As part of the Tableau Foundation/PATH/Zambia Ministry of Health #VisualizeNoMalaria project to eliminate malaria in Zambia by 2020 we had a request to build a "report" that shows when health facilities have not submitted malaria incidence data so that administrators and staff can be notified in an easy-to-ready way. There are huge challenges for the staff on the ground that lead to delays in reporting such as dealing with other community health issues, lack of the necessary technology (such as spare parts for donated bicycles), etc. so tracking and notification is important.

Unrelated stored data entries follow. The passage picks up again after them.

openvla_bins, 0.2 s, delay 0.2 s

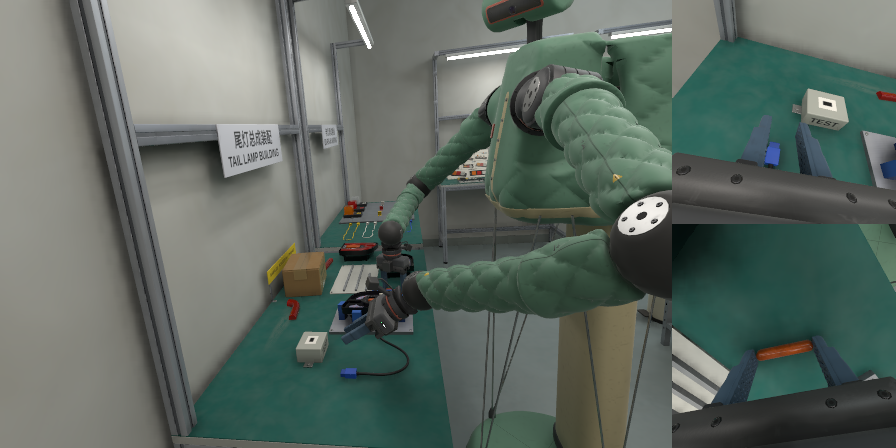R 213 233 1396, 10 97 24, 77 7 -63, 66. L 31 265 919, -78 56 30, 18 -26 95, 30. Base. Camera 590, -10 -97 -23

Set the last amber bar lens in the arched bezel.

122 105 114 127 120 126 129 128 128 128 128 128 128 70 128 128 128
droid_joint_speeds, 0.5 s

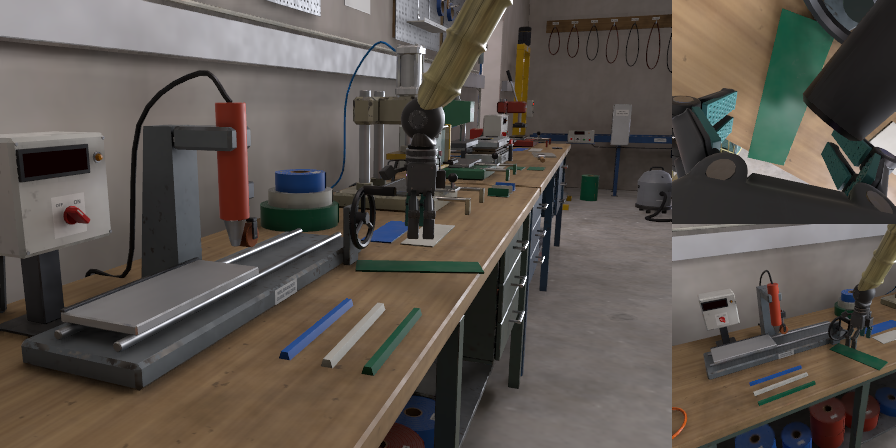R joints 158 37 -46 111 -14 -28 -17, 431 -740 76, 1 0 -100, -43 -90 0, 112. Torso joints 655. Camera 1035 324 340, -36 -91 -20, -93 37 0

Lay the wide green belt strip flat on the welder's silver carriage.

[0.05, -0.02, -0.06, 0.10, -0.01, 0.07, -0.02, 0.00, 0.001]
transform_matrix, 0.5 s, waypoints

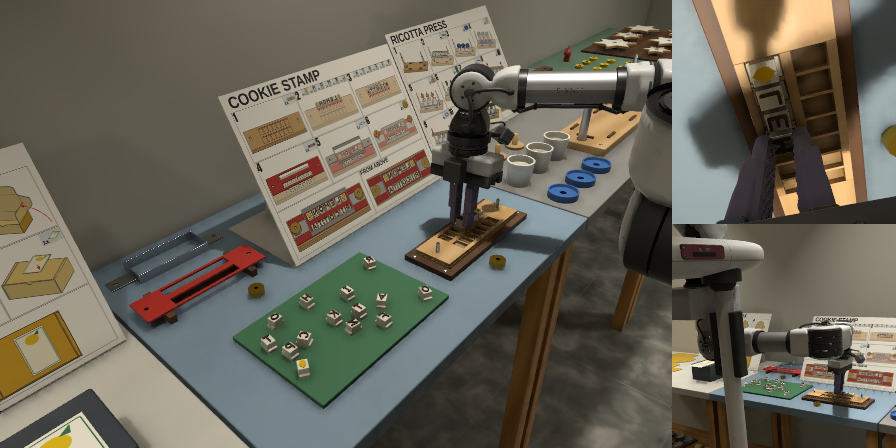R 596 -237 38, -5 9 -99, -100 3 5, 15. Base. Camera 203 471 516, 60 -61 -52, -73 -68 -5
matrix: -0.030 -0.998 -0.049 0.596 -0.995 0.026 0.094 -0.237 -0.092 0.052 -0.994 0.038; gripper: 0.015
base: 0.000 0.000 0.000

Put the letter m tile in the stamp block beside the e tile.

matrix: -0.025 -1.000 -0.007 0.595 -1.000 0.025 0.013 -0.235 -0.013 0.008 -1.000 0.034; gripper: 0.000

At this time the data is hand-gathered from Excel spreadsheets so it's time-consuming and error prone and automation is desired. A demo output is as follows (we're using Tableau's Superstore sample data for this, with State as a stand-in for the health facility and a week where there were sales as a stand in for a week of no reporting):

Screen Shot 2016-07-29 at 1.37.01 PM

There are other use cases for this in Tableau where we want to go beyond a tabular list such as building our own titles and tooltips, showing multiple values for a single element (such as all the product categories a customer has purchased), etc. Read on for how to do this yourself and learn a bit more about the different levels of detail of data that we work with in Tableau.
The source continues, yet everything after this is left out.